サガン鳥栖、大敗にも揺るがない自信。「サッカーの魅力では川崎に負けていない」 (2ページ目)

  • 小宮良之●文 text by Komiya Yoshiyuki
  • 藤田真郷●写真 photo by Fujita Masato

前のめりで斬られる失点

 今シーズンから鳥栖に入ったMF森谷賢太郎は、かつての古巣である川崎との対戦後、そう言って胸を張った。

「パスの出し方や、どこにつけるか、(川崎と比べて)差は感じました。相手が来ているならこっち、という細かいところに川崎はこだわっているし、それは自分たちが足りていないって。ただ、自分たちは誇りをもってサッカーをしているので、越えるべき壁で、下馬評が低かったのも、やってやるという原動力になっていますし、この結果を糧に、もっと大きくなれるように......」

 鳥栖はまだ発展途上と言えるだろう。川崎には歯が立たず、いくつかのポジションで個の力の差を感じさせた。

 たとえば家長昭博のポジションのとり方や単純なボールキープ強度は、Jリーグでは規格外だった。彼が右サイドに張ることで、脇坂泰斗、山根視来などが自由にプレーの渦を作り出した。ひとつのサイドを完全に優勢にすることで、ゲームの大局をも支配していた。先制点も寄せきれないところを出し抜き、中に入るFWのタイプに応じ、利き足ではない右足のクロスで合わせた。

 もっとも、鳥栖は恐れず怯まず、蛮勇すれすれの勇猛果敢さで挑んでいる。失点シーンも、つなごうとしてショートカウンターを食らい、自軍のセットプレー攻撃から高いラインで守ろうとして裏返されるなど、前のめりで斬られる格好だった。Jリーグで1、2を争うGK朴一圭がいなければ、火だるまになっていたかもしれないが。

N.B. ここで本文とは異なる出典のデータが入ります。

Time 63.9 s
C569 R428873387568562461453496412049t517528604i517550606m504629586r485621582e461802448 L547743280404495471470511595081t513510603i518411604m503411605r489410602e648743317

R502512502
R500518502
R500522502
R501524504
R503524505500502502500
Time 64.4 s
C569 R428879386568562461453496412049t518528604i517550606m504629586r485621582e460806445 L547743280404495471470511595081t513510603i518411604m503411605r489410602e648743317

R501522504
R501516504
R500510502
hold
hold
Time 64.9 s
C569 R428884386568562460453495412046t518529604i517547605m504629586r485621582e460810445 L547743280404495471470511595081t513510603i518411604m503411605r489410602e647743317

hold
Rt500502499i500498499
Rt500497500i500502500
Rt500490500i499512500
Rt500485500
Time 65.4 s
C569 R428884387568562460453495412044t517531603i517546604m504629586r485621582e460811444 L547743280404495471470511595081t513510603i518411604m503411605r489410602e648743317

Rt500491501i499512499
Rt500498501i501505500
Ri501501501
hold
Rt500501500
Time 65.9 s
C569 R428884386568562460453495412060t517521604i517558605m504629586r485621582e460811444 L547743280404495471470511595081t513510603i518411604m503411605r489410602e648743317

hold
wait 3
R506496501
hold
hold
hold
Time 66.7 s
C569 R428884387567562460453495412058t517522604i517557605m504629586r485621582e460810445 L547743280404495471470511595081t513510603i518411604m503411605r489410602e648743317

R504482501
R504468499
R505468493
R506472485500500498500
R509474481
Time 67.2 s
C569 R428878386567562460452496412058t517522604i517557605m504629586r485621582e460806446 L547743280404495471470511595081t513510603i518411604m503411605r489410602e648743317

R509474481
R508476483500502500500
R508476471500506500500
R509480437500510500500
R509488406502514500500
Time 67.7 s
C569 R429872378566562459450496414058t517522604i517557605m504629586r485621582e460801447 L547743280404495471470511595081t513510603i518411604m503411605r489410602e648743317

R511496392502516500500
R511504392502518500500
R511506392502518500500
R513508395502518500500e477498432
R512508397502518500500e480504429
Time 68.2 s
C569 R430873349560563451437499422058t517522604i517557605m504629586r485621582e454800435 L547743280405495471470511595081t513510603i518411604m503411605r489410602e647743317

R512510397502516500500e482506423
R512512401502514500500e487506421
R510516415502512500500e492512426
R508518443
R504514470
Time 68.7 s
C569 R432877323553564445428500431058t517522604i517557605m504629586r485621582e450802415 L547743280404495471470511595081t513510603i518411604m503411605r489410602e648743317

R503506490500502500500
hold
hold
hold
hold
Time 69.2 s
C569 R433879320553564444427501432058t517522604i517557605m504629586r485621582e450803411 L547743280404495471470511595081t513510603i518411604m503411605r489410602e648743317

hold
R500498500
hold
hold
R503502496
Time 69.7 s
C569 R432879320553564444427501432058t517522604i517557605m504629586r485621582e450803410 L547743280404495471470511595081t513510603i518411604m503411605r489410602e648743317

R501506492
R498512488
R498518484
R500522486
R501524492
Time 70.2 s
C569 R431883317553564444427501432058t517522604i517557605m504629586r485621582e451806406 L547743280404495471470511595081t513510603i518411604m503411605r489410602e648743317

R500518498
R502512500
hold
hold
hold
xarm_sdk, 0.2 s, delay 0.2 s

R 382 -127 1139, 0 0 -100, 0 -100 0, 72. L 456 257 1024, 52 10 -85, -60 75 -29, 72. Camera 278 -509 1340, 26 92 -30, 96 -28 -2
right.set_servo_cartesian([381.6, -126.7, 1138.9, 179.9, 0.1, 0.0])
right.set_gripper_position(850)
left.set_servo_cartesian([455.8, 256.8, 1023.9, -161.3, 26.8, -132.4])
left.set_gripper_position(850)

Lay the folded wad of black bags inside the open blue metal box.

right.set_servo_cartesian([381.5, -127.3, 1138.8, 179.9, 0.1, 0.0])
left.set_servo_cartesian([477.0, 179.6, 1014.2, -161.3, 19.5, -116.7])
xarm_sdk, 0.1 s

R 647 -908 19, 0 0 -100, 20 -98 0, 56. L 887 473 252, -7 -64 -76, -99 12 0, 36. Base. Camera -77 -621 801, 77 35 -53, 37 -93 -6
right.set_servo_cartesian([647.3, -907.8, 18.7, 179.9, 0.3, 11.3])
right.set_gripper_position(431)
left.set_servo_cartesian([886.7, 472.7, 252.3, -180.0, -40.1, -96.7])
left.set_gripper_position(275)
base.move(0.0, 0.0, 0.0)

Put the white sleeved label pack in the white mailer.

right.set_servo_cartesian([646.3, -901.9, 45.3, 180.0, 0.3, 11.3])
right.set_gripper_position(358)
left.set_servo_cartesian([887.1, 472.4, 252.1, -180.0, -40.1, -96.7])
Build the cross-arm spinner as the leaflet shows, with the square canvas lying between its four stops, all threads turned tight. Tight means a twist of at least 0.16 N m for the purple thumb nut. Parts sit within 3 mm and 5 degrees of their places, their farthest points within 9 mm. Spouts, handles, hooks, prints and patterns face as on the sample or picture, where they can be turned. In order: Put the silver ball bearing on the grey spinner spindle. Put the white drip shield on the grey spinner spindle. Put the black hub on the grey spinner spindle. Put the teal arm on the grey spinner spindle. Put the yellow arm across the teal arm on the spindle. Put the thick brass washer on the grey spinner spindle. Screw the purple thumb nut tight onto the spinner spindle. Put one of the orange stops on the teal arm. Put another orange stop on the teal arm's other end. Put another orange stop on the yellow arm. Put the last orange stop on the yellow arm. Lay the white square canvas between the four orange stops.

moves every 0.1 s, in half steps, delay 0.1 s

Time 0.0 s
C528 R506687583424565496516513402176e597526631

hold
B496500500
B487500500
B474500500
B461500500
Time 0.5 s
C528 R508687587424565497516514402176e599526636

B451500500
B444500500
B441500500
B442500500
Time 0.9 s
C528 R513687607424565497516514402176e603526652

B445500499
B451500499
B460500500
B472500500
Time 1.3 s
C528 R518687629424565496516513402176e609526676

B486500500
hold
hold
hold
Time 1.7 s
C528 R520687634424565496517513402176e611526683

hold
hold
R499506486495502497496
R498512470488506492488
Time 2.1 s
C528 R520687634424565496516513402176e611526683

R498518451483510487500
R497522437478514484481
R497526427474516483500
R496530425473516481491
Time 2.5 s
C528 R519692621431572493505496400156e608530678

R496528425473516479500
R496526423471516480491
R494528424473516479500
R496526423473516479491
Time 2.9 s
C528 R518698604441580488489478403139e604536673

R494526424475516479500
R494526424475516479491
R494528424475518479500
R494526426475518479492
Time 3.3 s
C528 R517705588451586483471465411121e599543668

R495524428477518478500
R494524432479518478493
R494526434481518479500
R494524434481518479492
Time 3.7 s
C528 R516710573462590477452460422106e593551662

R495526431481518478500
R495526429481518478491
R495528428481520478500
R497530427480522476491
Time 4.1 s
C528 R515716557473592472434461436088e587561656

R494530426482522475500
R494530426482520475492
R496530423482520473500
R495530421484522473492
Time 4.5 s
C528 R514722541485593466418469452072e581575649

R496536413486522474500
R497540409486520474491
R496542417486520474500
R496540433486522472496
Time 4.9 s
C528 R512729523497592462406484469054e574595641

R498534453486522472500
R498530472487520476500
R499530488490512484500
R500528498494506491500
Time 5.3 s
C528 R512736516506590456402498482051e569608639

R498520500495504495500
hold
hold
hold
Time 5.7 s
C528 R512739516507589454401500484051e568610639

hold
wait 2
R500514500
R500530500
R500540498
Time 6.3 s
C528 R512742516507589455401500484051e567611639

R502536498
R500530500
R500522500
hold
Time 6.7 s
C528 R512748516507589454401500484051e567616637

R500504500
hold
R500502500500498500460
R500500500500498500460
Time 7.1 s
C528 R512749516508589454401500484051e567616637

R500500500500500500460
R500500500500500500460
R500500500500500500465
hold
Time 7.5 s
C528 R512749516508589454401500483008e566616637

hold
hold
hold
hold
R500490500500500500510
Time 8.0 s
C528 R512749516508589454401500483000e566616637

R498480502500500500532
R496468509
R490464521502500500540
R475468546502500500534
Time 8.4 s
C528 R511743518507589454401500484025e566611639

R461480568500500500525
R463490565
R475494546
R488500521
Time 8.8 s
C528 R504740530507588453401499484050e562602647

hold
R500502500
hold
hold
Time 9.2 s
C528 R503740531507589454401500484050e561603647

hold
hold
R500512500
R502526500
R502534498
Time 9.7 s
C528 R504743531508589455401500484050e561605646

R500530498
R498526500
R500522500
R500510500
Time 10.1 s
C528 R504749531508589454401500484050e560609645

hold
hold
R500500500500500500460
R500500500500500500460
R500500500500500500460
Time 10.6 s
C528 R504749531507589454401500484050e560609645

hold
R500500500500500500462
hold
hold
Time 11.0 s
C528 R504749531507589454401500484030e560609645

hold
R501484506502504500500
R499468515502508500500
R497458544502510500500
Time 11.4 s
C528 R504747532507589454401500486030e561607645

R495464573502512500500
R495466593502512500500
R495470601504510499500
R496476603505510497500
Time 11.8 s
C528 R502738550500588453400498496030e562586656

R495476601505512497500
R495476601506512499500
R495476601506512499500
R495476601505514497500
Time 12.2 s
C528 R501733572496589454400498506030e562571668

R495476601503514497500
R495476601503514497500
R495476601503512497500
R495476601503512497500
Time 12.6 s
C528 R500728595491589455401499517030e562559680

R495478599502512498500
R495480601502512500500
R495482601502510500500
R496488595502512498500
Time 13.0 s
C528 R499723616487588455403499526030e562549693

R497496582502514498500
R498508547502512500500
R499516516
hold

 川井監督の采配が、明確に「前へ」という矢印を出しているのだ。

 前半途中からサイド(特に左サイド)で劣勢に立っていた。そこで4-2-3-1から3-4-2-1(5-4-1とも言える)に変更、ポジションをとる形で守りを分厚くし、相手の変幻な攻撃に対応した。試合中の修正は的中し、見事な手際だった。ところが後半に入ると、川井監督は守るのではなく、よりボールを握って戦う選手交代で、システムも元に戻したのだ。